There were 2,331 households in Carolina Shores, of which 9.4% had children under the age of 18 living in them. Of all households, 57.7% were married-couple households, 12.1% were households with a male householder and no spouse or partner present, and 25.1% were households with a female householder and no spouse or partner present. About 28.3% of all households were made up of individuals and 20.7% had someone living alone who was 65 years of age or older.

There were 2,767 housing units, of which 15.8% were vacant. The homeowner vacancy rate was 2.5% and the rental vacancy rate was 2.6%.

===2000 census===
As of the census of 2000, there were 1,482 people, 766 households, and 593 families residing in the town. The population density was 1,073.8 PD/sqmi. There were 838 housing units at an average density of 607.2 /sqmi. The racial makeup of the town was 99.33% White, 0.40% African American, 0.27% from other races.
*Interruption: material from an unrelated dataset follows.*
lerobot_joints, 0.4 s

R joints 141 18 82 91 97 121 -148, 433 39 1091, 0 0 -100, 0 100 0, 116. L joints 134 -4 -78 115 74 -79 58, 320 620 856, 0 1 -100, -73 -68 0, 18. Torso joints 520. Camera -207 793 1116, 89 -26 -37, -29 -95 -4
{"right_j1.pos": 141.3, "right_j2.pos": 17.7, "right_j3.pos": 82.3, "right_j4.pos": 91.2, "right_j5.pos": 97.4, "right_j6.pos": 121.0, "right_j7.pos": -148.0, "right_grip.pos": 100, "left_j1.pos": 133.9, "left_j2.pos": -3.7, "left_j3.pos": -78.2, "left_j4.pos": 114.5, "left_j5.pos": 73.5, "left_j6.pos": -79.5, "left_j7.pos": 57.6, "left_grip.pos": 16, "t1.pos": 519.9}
Hispanic or Latino of any race were 0.54% of the population.

There were 766 households, out of which 4.0% had children under the age of 18 living with them, 74.5% were married couples living together, 2.0% had a female householder with no husband present, and 22.5% were non-families. 20.5% of all households were made up of individuals, and 14.9% had someone living alone who was 65 years of age or older. The average household size was 1.93 and the average family size was 2.17.

In the town, the population was spread out, with 3.9% under the age of 18, 1.6% from 18 to 24, 6.0% from 25 to 44, 29.4% from 45 to 64, and 59.1% who were 65 years of age or older. The median age was 68 years. For every 100 females, there were 90.7 males. For every 100 females age 18 and over, there were 88.1 males.

The median income for a household in the town was $43,933, and the median income for a family was $48,527. Males had a median income of $34,167 versus $24,250 for females. The per capita income for the town was $27,093. About 2.8% of families and 4.9% of the population were below the poverty line, including 18.8% of those under age 18 and 1.2% of those age 65 or over.